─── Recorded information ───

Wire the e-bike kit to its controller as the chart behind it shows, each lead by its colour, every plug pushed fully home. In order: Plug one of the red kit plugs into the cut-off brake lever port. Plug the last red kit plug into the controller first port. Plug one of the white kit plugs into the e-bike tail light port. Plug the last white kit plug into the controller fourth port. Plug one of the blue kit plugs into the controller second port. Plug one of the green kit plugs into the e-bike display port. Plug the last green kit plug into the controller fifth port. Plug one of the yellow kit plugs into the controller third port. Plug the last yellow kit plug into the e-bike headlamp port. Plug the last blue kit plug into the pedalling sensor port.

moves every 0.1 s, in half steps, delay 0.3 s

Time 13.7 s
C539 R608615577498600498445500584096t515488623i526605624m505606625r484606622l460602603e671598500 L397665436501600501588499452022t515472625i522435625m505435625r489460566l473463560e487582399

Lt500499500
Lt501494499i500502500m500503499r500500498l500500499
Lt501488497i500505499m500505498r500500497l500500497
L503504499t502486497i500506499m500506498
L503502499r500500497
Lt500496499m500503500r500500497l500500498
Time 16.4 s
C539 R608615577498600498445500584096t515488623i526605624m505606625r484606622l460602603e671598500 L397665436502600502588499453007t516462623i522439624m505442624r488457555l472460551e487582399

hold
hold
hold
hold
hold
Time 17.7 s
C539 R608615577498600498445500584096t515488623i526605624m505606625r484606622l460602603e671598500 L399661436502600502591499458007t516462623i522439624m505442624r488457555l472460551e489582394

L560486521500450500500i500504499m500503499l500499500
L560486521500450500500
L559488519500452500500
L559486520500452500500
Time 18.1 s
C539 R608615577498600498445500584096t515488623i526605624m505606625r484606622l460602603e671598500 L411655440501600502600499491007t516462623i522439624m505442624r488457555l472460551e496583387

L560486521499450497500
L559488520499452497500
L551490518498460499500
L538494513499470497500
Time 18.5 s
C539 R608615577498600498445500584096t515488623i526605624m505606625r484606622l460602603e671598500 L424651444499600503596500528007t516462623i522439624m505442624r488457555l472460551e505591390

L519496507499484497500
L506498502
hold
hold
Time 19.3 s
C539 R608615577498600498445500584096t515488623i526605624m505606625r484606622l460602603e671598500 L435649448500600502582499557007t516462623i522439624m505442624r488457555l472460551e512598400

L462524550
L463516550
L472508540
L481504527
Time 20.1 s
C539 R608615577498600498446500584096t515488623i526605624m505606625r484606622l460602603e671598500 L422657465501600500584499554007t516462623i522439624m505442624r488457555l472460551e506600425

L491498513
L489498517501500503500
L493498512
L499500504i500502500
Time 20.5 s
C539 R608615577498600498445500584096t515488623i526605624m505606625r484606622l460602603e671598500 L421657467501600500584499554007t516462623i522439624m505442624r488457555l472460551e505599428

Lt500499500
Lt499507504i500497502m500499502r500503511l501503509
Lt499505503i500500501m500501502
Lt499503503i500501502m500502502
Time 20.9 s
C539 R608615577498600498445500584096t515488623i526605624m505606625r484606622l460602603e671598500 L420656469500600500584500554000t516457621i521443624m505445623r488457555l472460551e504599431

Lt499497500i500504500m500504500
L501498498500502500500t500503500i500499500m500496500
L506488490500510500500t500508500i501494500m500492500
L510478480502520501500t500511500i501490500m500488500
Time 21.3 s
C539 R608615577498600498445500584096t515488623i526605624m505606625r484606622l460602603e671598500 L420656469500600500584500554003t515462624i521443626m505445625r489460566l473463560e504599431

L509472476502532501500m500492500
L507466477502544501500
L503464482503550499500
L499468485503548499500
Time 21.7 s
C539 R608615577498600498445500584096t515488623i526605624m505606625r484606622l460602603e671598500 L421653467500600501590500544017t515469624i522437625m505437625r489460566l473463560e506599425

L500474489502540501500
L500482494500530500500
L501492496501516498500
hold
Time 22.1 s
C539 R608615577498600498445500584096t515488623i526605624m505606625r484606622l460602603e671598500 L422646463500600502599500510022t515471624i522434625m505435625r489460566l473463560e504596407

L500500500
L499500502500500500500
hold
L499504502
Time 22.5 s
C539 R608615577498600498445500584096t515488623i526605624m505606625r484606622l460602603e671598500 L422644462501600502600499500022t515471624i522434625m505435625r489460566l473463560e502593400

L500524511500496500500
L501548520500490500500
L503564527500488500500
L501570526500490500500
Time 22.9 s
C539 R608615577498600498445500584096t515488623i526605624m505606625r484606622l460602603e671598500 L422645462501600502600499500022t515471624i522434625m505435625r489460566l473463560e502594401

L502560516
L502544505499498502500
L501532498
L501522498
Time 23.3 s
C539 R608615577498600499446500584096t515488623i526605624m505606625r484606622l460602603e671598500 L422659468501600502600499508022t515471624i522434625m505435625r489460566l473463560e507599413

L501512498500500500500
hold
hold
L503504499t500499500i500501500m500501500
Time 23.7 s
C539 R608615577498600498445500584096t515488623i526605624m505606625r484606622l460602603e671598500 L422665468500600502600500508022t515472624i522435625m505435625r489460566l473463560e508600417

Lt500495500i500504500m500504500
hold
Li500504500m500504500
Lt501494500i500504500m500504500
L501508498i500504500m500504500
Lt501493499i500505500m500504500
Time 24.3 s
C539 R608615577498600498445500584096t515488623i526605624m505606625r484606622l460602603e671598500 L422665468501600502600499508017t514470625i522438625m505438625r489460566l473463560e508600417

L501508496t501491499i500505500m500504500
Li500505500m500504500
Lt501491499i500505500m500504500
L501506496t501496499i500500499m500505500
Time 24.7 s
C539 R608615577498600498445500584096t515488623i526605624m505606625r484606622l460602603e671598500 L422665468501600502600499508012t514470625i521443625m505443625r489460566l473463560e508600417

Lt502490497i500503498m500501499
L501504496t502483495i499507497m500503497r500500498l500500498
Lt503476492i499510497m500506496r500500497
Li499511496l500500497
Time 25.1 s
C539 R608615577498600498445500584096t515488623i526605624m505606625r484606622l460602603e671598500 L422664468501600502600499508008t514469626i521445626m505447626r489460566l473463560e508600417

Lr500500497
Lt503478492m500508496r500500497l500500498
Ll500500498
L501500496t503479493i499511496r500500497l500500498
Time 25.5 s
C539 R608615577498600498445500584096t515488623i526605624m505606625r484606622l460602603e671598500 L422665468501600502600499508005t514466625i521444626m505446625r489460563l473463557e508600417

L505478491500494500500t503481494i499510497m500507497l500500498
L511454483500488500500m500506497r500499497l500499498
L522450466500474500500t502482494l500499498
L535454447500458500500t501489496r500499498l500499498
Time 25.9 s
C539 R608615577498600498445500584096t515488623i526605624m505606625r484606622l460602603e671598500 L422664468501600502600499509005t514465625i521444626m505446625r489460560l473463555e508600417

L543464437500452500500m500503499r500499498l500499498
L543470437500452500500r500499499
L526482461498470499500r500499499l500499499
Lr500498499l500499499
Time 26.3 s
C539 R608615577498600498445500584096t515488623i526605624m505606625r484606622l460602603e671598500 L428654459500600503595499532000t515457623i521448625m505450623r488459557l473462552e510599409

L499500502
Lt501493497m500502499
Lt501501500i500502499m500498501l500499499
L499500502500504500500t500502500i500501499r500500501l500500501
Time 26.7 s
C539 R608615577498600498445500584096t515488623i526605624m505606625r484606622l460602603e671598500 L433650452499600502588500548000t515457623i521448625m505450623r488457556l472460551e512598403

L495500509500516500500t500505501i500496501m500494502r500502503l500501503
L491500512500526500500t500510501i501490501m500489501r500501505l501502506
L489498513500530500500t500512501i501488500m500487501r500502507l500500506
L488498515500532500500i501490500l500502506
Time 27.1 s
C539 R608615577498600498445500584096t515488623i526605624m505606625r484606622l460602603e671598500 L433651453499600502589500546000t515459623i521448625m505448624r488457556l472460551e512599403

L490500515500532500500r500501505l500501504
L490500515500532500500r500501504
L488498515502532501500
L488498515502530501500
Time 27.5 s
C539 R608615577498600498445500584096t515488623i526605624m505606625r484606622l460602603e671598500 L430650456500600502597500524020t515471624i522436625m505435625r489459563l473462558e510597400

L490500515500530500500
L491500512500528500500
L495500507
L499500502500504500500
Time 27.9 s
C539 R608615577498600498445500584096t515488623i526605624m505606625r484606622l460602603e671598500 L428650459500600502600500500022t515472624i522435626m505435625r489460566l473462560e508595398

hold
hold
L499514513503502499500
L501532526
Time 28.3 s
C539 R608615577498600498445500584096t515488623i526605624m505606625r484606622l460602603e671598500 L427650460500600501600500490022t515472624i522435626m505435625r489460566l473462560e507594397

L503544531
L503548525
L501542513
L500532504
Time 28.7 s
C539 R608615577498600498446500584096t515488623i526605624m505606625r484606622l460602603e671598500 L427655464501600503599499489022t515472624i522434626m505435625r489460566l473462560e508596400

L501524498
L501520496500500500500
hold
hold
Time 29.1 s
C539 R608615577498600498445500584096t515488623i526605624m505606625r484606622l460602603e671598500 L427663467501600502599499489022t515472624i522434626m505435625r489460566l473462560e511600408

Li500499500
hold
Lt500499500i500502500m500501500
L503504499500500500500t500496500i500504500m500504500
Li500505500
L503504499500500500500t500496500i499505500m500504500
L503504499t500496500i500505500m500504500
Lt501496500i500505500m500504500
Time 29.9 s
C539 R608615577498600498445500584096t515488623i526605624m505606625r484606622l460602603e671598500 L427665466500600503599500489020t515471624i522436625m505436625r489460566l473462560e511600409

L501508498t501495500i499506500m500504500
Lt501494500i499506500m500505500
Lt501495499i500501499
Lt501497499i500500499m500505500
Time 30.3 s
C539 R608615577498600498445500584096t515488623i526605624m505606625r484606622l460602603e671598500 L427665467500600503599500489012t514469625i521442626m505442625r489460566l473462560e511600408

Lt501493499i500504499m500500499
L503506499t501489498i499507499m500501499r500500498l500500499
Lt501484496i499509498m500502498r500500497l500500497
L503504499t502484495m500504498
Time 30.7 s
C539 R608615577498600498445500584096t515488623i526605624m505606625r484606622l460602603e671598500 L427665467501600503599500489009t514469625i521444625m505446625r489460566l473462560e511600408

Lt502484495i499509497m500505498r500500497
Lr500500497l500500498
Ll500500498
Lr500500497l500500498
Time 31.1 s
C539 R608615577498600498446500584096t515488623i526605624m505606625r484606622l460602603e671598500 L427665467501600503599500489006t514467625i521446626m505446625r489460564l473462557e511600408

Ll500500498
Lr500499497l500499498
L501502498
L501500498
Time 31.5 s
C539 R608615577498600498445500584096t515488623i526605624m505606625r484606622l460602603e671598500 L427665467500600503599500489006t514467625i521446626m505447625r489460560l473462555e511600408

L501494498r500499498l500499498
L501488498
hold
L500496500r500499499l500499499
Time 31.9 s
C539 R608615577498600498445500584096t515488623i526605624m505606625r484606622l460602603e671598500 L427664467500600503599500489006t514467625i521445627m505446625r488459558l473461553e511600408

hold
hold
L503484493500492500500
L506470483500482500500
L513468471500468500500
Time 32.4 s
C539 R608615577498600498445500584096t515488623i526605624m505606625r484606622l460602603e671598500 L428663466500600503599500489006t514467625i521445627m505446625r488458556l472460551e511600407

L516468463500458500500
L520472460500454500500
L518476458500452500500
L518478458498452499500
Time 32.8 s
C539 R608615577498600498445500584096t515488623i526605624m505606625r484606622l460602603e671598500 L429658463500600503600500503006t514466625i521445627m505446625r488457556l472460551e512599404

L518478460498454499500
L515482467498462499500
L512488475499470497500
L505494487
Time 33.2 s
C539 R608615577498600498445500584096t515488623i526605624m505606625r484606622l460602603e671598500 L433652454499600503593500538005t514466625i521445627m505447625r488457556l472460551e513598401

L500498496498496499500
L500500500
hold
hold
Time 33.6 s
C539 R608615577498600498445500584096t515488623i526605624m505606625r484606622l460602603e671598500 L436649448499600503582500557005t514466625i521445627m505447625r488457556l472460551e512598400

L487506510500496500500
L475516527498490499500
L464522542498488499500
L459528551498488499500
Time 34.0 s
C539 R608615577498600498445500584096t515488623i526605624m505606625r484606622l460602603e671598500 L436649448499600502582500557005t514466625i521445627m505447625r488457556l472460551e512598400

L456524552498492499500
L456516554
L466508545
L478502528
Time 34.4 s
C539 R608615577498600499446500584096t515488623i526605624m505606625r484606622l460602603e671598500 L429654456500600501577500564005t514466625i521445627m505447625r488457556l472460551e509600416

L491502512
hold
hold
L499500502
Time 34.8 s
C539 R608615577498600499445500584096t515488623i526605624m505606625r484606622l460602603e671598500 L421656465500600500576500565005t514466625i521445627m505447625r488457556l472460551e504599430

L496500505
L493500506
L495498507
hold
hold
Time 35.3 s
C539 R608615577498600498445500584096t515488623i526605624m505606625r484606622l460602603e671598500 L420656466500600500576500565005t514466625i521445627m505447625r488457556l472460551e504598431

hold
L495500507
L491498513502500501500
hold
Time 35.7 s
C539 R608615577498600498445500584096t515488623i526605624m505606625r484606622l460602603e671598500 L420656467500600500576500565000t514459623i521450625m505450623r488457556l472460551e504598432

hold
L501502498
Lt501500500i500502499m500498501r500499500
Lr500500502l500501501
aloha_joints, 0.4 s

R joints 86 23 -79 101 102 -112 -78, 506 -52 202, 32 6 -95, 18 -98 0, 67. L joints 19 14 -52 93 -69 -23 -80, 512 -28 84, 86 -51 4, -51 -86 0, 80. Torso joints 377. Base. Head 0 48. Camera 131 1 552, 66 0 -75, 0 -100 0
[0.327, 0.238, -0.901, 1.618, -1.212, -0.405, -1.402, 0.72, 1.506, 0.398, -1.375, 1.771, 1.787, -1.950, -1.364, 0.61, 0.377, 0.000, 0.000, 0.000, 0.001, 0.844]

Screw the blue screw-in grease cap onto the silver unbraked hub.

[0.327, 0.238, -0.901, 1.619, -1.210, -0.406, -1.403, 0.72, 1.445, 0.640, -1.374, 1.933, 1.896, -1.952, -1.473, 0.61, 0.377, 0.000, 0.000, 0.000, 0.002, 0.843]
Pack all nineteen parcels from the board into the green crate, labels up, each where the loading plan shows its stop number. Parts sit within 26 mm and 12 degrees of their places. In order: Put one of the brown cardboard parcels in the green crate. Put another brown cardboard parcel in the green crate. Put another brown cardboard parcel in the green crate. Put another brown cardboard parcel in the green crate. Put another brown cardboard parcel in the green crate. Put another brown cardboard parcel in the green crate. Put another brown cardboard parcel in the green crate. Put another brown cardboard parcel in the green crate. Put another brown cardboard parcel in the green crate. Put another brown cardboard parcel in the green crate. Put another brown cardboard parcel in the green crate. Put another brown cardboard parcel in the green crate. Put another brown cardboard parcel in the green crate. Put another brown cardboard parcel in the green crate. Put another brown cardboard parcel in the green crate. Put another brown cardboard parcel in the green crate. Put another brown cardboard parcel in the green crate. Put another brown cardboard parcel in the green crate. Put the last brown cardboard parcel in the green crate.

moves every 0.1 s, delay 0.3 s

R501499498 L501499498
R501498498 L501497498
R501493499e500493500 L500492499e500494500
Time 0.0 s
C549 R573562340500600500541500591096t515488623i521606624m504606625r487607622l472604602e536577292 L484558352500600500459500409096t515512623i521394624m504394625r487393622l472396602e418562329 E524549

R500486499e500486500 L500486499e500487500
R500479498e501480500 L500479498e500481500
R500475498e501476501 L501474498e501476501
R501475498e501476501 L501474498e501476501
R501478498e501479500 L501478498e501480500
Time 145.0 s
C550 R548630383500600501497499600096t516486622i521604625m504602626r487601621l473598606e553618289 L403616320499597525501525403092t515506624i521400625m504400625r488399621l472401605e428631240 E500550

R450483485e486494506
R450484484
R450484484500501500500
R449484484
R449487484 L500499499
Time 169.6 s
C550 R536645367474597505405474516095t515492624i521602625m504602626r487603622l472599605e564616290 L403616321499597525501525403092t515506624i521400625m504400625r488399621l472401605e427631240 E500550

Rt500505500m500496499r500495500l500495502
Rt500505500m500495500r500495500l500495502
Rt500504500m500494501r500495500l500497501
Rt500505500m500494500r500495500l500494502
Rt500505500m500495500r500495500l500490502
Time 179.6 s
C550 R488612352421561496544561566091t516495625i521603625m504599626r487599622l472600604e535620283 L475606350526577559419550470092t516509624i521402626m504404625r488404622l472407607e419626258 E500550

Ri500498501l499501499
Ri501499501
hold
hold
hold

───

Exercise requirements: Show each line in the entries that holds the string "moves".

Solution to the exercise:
moves every 0.1 s, in half steps, delay 0.3 s
moves every 0.1 s, delay 0.3 s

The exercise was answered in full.